Centralization of Bitcoin

One of the defining features of bitcoin (as well as many other cryptocurrencies) is its decentralized network of miners. However, with the rise of mining pools, bitcoin mining has become increasingly centralized.

During the course of another project, I wrote Rust code for parsing the entire ~500GB bitcoin blockchain and for extracting data on mining centralization.

The result was this plot showing the number of unique miners in every 1000 consecutive blocks on the blockchain:

Number of unique miners for every 1000 consecutive blocks on the bitcoin blockchain. More unique miners represents more decentralization, while fewer unique miners represent centralization.

(The miners of each block was characterized by the address that received the most bitcoin from the coinbase transaction.)
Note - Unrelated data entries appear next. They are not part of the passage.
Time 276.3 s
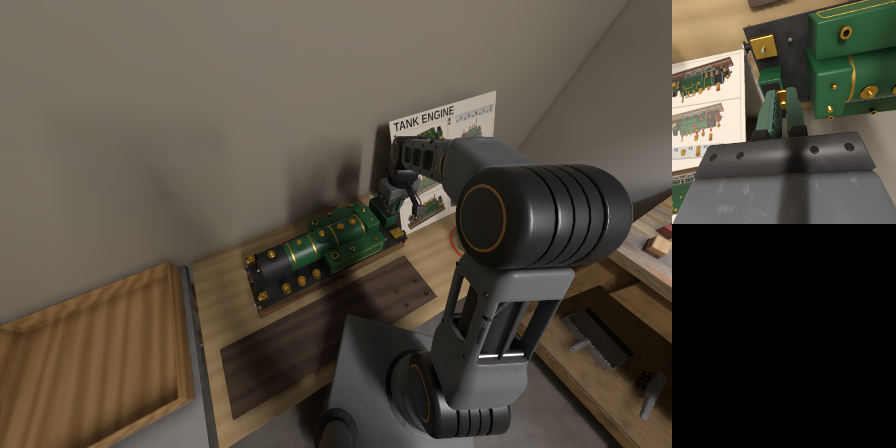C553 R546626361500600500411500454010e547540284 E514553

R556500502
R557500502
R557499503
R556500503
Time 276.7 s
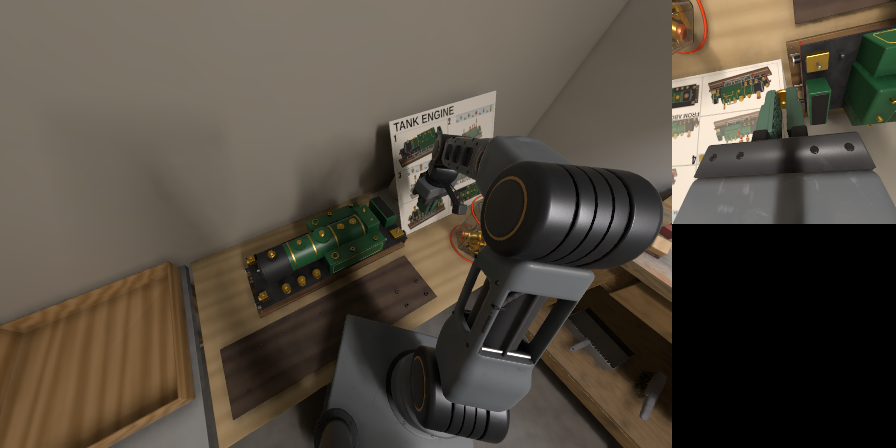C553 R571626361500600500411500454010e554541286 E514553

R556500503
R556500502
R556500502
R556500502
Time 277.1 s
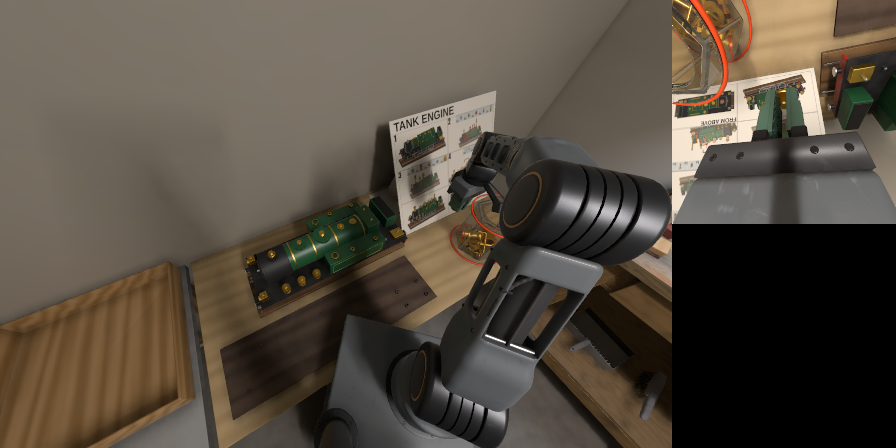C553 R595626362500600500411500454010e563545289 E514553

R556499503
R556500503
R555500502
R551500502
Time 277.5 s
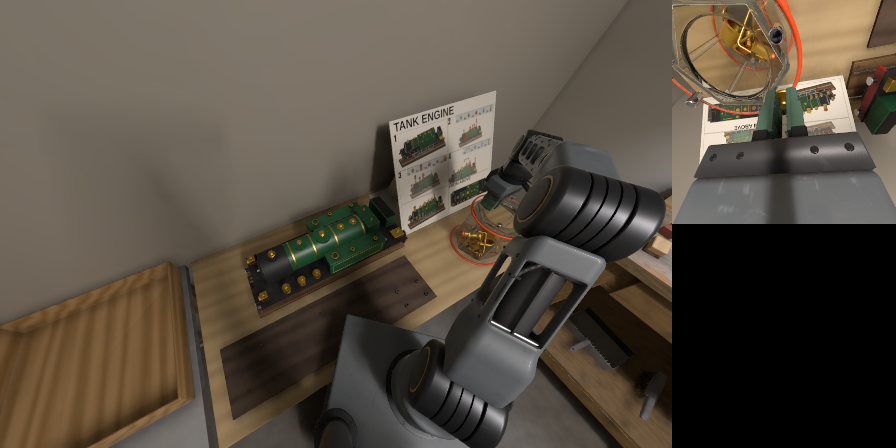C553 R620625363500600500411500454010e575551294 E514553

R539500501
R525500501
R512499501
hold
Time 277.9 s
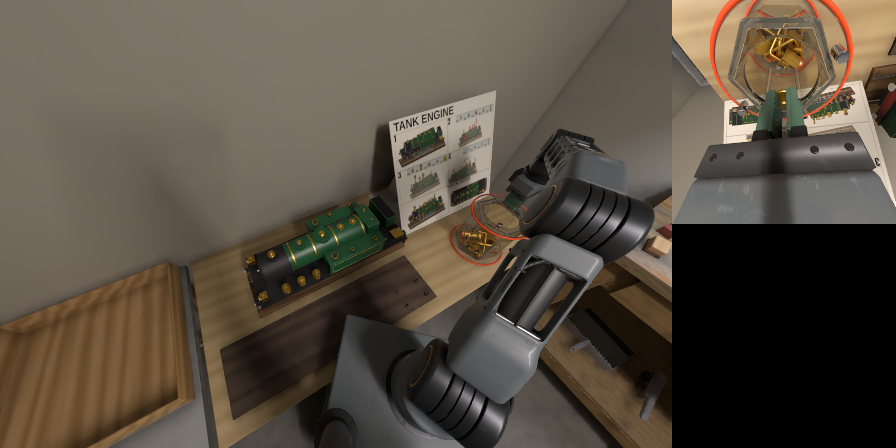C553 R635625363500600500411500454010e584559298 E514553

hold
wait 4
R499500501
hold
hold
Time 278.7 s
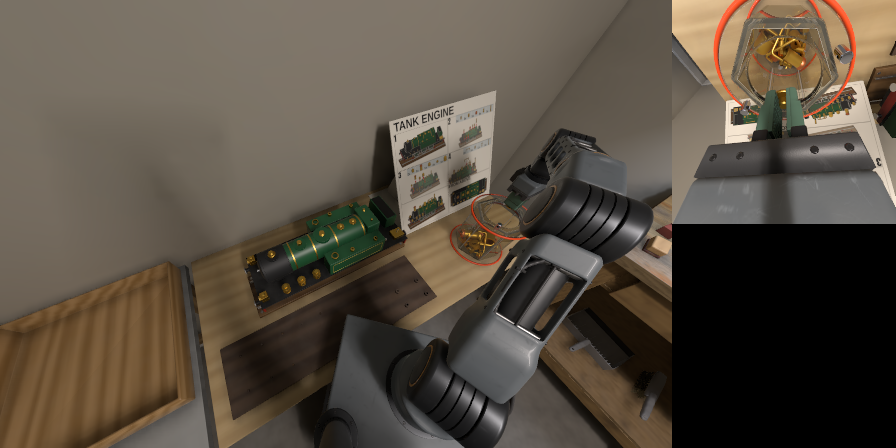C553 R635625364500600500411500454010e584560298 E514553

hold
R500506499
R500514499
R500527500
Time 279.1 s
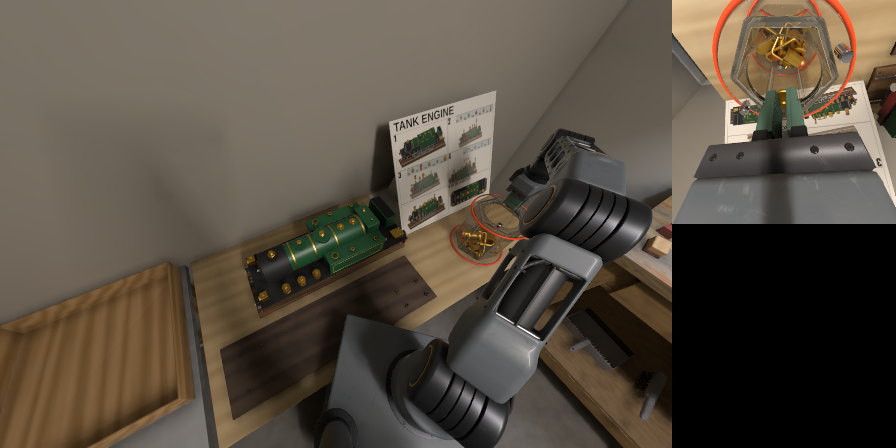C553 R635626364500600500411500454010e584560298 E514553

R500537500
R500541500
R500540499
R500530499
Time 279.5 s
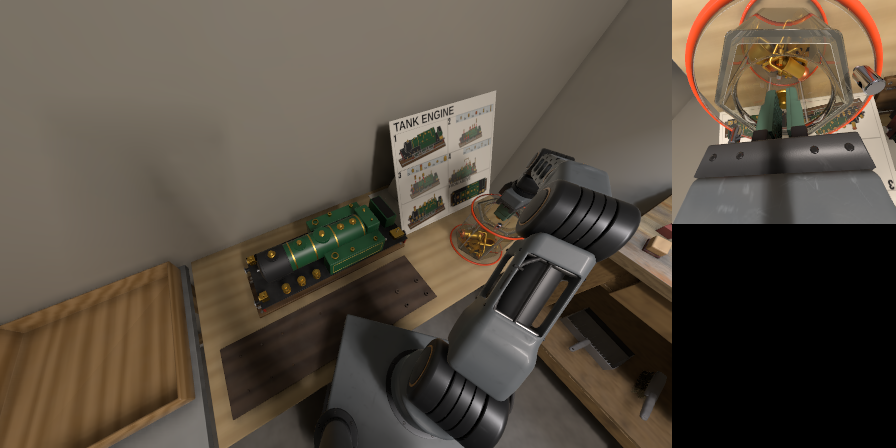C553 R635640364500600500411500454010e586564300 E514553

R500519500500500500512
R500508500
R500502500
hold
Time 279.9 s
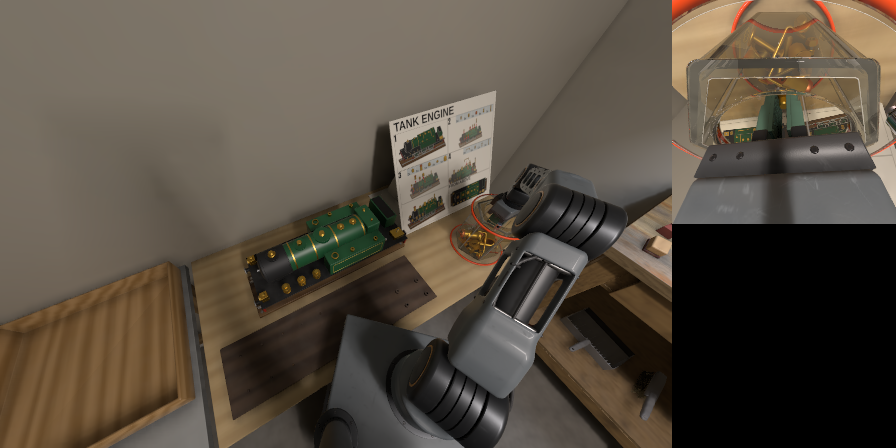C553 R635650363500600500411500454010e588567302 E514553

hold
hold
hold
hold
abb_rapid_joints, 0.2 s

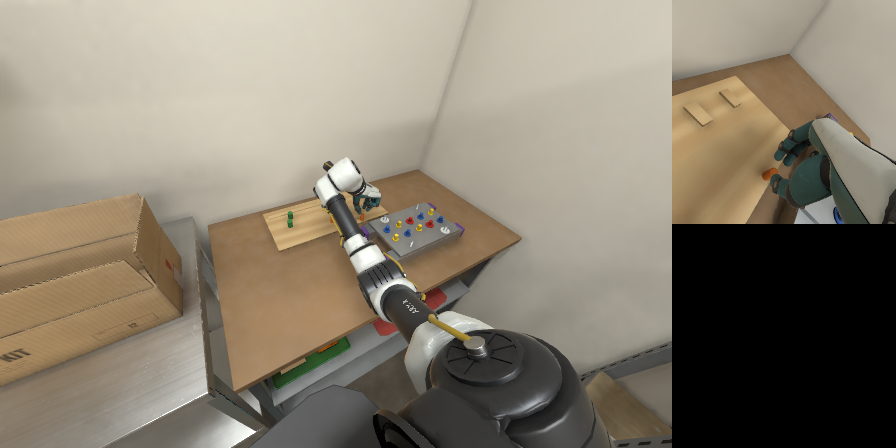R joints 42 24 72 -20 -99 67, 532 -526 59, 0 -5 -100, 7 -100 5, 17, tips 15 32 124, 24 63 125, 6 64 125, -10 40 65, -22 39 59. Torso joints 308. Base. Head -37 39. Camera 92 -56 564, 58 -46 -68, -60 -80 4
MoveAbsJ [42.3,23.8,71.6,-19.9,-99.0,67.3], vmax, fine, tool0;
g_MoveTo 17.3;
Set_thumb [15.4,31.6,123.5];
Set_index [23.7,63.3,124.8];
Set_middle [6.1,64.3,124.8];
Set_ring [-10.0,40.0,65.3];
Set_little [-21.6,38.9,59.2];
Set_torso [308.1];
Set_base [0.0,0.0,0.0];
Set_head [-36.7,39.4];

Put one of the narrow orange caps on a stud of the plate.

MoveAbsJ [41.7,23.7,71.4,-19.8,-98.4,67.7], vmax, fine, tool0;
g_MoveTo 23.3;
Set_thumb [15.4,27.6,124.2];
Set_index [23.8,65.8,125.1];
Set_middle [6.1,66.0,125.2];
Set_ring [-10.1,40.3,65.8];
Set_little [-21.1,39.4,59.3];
Around 2012 to 2013, the number of unique miners plummets from 1000 per 1000 blocks to around 100 per 1000 blocks. I don't know enough about the history of bitcoin to definitely identify the cause of the shift toward centralization (contact me if you know!) My best guess is that this was the time when mining hardware improved, or that the price of bitcoin rose, so that mining became profitable, allowing bigger players to justify investment, and allowing miners to reinvest their profits into more mining infrastructure, creating a reinforcing feedback loop.

Looking at this data on a log-scaled plot shows that while the rapid centralization of the early 2010s is over, gradual centralization has continued into the present:

Number of unique miners for every 1000 consecutive blocks on the bitcoin blockchain, on a log scale. More unique miners represents more decentralization, while fewer unique miners represent centralization.

As of the time of writing (September 2022), the last 1000 blocks on the blockchain were mined by only 16 miners, a typical value these days.

Code

As mentioned above, I wrote a Rust package for parsing bitcoin's serialized blk files for a more ambitious project that didn't really work out. This is harder than it sounds because despite numerous good resources (including the official bitcoin wiki), all of them are outdated and wrong. There have been several subtle changes to the blk format, including some that I only figured out by reading the C++ implementation of the Bitcoin Core. One of my favorite absurdities is that you often need to refer to the txindex LevelDB key-value store, but the keys have been obfuscated to avoid problems with anti-virus software, something that I only understood by reading code and GitHub issues! The repository for my Rust code can be found here.

The data extraction for the plots above was done with the bitcoin-explorer crate because it supports reading from the txindex LevelDB. The repository can be found here.